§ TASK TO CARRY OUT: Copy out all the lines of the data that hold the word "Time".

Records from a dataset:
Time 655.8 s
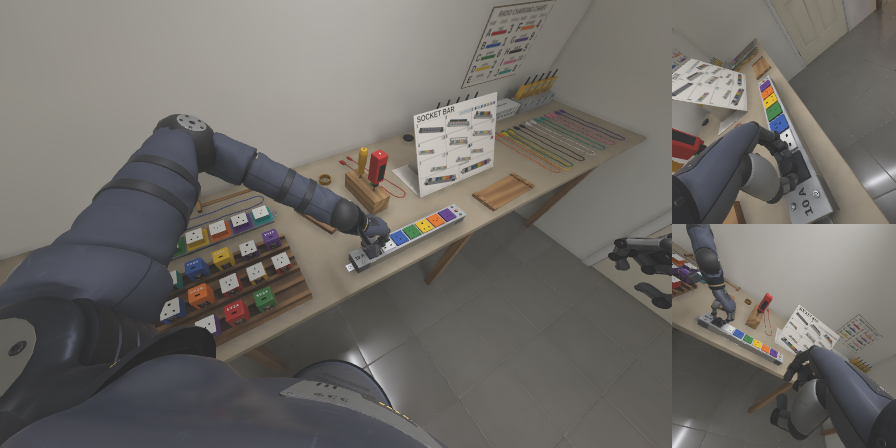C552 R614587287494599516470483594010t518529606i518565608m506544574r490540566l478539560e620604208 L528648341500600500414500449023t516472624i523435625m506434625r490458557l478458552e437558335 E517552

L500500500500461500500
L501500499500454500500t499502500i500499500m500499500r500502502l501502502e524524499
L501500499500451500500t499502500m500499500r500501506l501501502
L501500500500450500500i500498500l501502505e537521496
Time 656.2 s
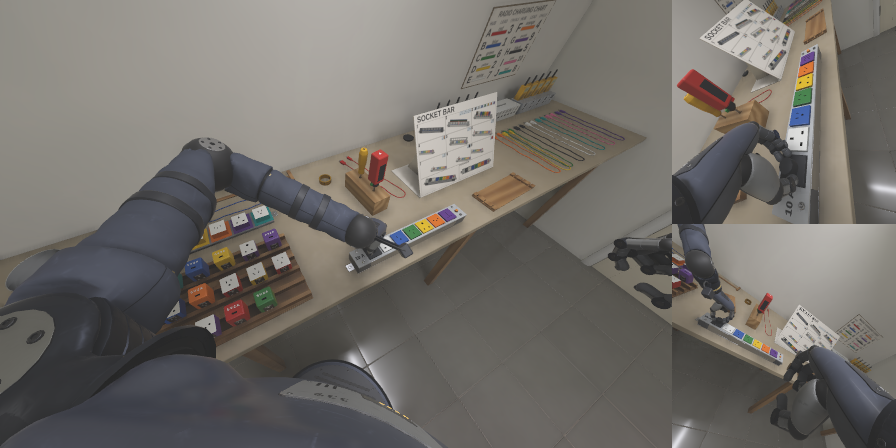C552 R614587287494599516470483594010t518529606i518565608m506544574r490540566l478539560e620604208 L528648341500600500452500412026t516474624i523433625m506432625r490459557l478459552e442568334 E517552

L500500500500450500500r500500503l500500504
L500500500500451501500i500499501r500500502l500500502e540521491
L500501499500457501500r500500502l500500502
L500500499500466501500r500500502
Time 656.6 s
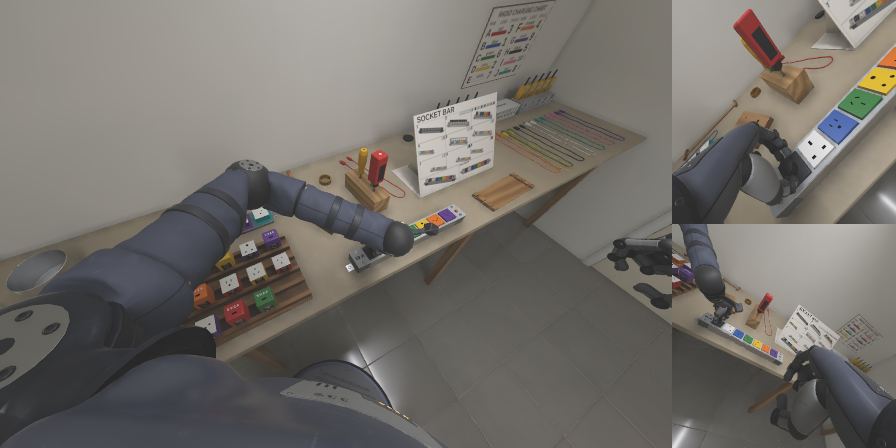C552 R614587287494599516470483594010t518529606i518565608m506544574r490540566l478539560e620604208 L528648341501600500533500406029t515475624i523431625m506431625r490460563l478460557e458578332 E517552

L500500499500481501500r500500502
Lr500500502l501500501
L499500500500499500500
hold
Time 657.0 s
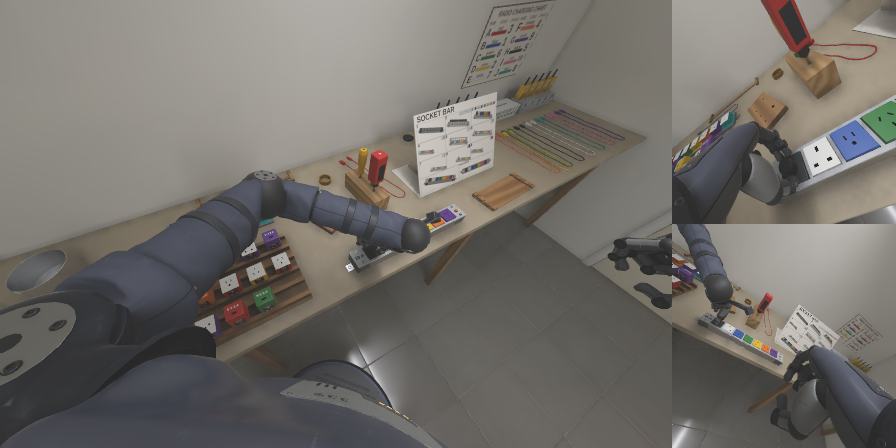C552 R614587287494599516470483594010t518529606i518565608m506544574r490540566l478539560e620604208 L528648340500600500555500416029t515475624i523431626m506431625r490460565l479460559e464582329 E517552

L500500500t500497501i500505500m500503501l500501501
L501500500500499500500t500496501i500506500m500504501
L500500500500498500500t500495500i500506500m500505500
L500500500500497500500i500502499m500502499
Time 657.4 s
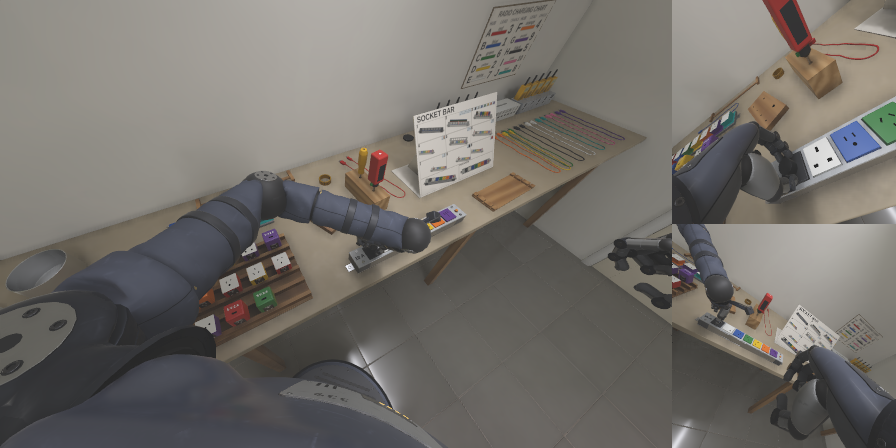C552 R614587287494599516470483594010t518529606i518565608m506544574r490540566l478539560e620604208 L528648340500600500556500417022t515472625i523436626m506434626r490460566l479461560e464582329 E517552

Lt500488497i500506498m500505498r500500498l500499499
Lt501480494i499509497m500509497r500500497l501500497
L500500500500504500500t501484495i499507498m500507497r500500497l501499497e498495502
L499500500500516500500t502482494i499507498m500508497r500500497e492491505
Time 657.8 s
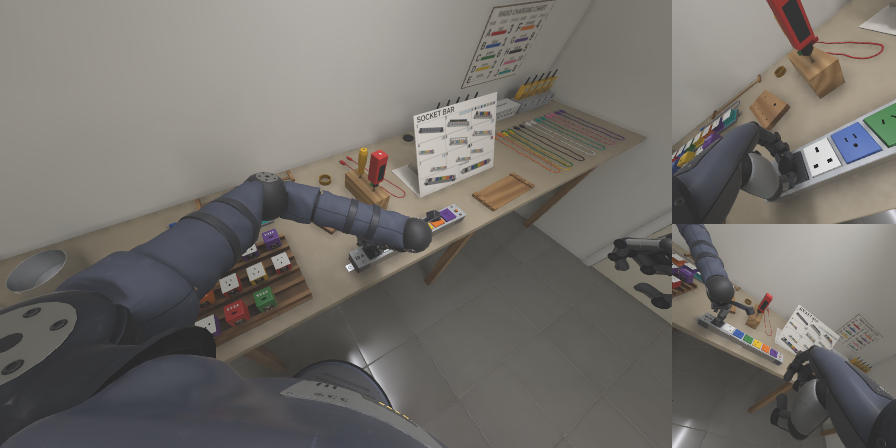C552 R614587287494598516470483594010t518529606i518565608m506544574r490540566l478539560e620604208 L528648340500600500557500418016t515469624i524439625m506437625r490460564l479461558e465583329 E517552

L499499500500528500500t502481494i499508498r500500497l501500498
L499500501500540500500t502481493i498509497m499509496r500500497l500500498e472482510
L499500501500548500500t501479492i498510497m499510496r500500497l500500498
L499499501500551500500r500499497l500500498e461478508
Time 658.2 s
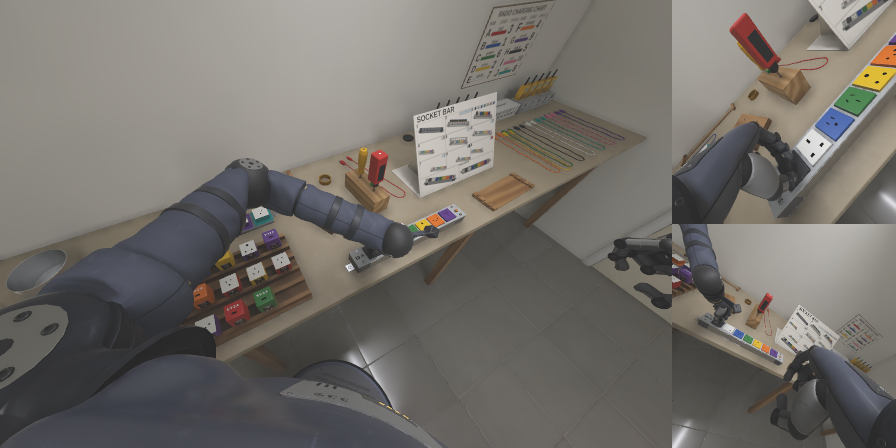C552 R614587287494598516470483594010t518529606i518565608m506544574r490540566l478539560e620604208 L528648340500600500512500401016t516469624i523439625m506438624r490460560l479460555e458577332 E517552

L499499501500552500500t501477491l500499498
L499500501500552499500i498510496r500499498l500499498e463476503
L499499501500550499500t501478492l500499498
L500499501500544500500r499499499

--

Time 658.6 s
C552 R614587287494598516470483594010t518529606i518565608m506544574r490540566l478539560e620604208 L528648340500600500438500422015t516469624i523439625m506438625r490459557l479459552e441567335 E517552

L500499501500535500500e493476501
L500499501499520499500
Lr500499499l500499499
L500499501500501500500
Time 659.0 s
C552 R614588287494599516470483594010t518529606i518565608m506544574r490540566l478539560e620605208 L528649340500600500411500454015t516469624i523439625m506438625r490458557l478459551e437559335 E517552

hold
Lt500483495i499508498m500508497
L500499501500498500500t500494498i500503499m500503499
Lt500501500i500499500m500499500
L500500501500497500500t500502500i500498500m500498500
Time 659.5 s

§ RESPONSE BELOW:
Time 655.8 s
Time 656.2 s
Time 656.6 s
Time 657.0 s
Time 657.4 s
Time 657.8 s
Time 658.2 s
Time 658.6 s
Time 659.0 s
Time 659.5 s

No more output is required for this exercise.